Аннотация: - Коровяк, - продолжала объяснять Семёну самая юная старуха, переламывая дрожащими от слабости руками, очередную, ещё сыроватую плюху навоза. – Он и топливо, и строительный материал и удобрение на саду-огороде!.. Коровяк это жизнь!
КОРОВЯК
Исторический эпос времён приватизации России
Заработную плату работникам автопредприятия выдавали почти своевременно, соблюдая лукавые условия коллективного договора, где в одном из пунктов было написано, что деньги начисляются "...не реже, чем два раза в месяц в любой конвертируемой и неконвертируемой валюте". При отсутствии в кассе наличности и непротивлении сторон администрация обязывалась рассчитываться с людьми товарами народного потребления или материальными ценностями автобазы на сумму задолженности по амортизационной цене с учетом их износа. Директор предприятия стал первым человеком, принявшим на себя удар новой экономической доктрины. Четыре "поношенных" джипа-чиррокки достались его семье недёшево - по цене самых лучших итальянских кроссовок за каждую машину.

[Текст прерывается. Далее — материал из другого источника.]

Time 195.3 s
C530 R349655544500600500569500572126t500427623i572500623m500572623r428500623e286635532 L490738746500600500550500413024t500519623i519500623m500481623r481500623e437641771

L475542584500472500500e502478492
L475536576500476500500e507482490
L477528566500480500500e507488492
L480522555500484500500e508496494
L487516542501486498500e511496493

- Ох, и возни мне с ними теперь!.. Какая рухлядь! - скрипело сердце администратора. Бумаги на выдачу остальной заработной платы лежали у его супруги Таньши в столе на материальном складе. Ведущий бухгалтер предприятия она по совместительству была товароведом и кассиром.
Первым видом оплаты труда рабочих стал рубероид. В расчётной ведомости он значился как аванс. Выручили его по бартеру у нефтяников. Те закупали цемент на заводе-производителе, но бумажных мешков, как ранее - в "недобрые советские времена" в отделе сбыта не оказалось. Наличные деньги исчезли. Управляющий бумажной фабрикой, поставляющей эти мешки на цементный завод, потребовал предоплату и не поддался на бартер, цемент ему был не нужен. Гундосившая местами осенняя слякоть сыграла на руку директору автобазы! Вывозить цемент россыпью в кузовАх нефтяники не хотели - накрыть его было нечем, да и не солидно для олигарха пылить на покосы сельчан - шла страда. Вот и пригодились на деле тяжёлые цементовозы, благо, что автобаза ещё дышала под боком у цемзавода остатками дизельного топлива - оказия вышла! Баш на баш - не за копейки, наша техника - ваш товар!..

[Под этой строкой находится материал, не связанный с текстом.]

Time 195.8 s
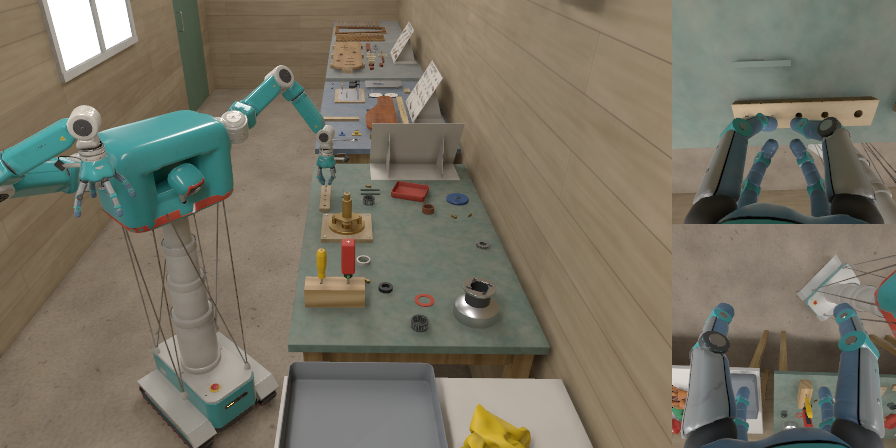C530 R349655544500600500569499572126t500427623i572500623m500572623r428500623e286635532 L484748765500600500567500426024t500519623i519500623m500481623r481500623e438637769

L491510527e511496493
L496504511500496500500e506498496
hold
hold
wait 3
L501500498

Вторым и основным видом оплаты стал цемент! Конвертирование денег в него происходило иначе и дольше. Немного, не мало, а около тонны цемента возвращалось домой в автобазу в каждом цементовозе и мешки для его дальнейшего хранения у руководства нашлись. Он и стал весомым подспорьем для расчетов с людьми. Незаприходованный нигде цемент отдавался работникам автопредприятия на реализацию "за полцены" как получка. Хочешь, не хочешь, а брать было надо: "...а то и того не получишь!..".
Ни свет, ни заря все водители автобазы выстроили машины в две колонны около материального склада: ругались, дрались, костерили Россию-матушку, разбрызгивая с горячих губ накопившуюся на власти досаду, уповали на Штаты и хвалили Европу: "Живут, - мол, - люди!". Даже старые советские грузовики и те сварливо сморкались друг на друга выхлопными газами реформизма.
Хоть и мал самосвал, да дорог. Сегодня Семёну удалось загрузить в него невозможное: не только последнюю задолженность по зарплате, почитай полгода ждал, но ещё и предоплату за этот месяц. Он выпросил у Таньши на будущее пятнадцать рулонов рубероида и двадцать мешков цемента.
- Многие не хотят отовариваться, Татьяна Михайловна, ждут манны небесной от господа!.. А я...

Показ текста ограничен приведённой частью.